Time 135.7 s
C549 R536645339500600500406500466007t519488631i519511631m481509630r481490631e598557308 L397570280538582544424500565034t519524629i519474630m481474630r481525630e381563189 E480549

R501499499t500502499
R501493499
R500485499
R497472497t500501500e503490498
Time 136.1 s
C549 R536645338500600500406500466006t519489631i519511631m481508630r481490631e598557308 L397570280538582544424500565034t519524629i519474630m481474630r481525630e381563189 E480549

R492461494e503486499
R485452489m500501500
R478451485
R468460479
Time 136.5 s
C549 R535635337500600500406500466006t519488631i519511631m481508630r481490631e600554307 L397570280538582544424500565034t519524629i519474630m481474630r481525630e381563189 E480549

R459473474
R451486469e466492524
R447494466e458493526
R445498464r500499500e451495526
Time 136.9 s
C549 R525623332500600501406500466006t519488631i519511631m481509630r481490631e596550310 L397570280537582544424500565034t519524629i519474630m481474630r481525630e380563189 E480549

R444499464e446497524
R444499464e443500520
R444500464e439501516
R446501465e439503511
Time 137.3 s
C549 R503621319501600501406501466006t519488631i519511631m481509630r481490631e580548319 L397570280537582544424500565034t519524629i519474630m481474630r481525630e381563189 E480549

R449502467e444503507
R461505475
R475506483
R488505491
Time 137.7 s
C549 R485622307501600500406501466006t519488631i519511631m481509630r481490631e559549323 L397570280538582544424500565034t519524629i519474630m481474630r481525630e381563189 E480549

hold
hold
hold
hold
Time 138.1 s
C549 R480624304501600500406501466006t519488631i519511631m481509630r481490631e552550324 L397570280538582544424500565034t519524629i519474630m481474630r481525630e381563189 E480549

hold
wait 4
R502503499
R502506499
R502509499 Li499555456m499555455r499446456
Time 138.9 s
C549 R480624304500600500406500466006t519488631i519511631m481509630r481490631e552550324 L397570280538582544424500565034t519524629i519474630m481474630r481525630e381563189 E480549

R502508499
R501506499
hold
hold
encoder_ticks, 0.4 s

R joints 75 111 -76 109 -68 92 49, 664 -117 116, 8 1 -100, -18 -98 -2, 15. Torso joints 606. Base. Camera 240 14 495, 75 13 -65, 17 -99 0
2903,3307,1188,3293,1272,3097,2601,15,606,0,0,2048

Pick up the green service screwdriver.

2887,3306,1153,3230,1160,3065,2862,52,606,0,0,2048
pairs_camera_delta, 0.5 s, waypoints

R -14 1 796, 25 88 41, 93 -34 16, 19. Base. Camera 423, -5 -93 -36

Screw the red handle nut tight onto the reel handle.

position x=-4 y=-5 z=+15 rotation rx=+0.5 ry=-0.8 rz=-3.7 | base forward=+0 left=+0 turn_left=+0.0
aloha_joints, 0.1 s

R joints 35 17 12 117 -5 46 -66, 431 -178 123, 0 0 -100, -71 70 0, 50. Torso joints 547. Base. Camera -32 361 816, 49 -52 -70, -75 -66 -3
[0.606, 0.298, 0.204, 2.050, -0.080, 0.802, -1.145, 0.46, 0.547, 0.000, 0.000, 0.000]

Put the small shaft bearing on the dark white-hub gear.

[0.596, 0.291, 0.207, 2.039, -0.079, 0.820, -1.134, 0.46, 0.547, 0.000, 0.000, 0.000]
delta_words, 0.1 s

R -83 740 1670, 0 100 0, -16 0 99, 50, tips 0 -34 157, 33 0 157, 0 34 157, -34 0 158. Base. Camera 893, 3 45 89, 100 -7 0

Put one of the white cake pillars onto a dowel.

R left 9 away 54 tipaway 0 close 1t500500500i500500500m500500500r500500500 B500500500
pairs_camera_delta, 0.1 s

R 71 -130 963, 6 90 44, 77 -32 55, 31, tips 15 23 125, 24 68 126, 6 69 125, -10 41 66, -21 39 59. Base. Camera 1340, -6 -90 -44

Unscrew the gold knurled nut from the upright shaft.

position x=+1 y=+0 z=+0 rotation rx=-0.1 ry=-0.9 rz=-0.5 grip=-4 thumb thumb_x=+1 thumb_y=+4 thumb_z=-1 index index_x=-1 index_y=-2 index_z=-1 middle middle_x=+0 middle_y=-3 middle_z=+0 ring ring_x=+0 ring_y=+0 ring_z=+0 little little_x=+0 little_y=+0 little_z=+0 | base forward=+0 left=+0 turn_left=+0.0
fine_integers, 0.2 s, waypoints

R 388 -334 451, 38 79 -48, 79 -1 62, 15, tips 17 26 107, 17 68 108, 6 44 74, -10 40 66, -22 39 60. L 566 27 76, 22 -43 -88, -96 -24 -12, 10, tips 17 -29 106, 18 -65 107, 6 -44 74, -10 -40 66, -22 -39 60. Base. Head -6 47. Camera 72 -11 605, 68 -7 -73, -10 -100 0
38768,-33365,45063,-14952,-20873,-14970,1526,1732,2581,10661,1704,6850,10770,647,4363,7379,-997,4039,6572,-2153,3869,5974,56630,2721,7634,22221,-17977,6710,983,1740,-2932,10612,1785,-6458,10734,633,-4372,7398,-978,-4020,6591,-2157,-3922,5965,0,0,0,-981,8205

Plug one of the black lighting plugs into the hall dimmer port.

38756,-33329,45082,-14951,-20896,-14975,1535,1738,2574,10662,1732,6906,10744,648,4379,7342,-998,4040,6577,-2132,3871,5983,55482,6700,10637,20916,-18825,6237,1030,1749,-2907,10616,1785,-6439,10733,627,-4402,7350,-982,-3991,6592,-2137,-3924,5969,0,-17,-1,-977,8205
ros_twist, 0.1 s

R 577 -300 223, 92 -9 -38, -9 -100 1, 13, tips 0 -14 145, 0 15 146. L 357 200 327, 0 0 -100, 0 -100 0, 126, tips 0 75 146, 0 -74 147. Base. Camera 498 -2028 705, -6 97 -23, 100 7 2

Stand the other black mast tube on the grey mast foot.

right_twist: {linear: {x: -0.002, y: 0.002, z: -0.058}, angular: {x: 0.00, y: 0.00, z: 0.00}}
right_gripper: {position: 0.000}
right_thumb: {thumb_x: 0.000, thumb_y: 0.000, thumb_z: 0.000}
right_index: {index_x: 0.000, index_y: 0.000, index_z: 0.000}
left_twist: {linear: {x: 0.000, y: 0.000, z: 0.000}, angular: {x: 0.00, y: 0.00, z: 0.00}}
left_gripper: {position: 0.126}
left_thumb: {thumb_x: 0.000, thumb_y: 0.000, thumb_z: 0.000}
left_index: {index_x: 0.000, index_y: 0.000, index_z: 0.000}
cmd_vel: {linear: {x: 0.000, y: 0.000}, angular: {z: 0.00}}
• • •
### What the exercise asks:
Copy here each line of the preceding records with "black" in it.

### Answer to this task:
Plug one of the black lighting plugs into the hall dimmer port.
Stand the other black mast tube on the grey mast foot.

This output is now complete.